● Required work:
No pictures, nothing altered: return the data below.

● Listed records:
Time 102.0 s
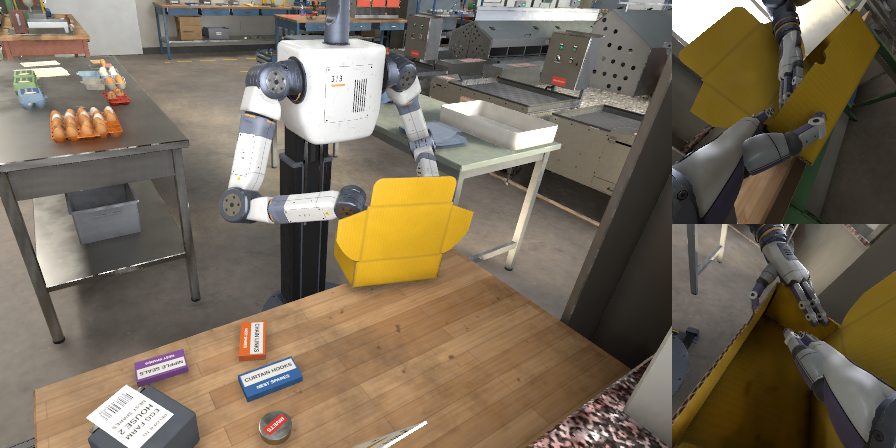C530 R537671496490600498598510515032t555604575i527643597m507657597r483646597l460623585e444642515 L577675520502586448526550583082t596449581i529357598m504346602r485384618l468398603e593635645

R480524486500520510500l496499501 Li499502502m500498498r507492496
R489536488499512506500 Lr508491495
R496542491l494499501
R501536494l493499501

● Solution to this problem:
Time 102.0 s
C530 R537671496490600498598510515032t555604575i527643597m507657597r483646597l460623585e444642515 L577675520502586448526550583082t596449581i529357598m504346602r485384618l468398603e593635645

R480524486500520510500l496499501 Li499502502m500498498r507492496
R489536488499512506500 Lr508491495
R496542491l494499501
R501536494l493499501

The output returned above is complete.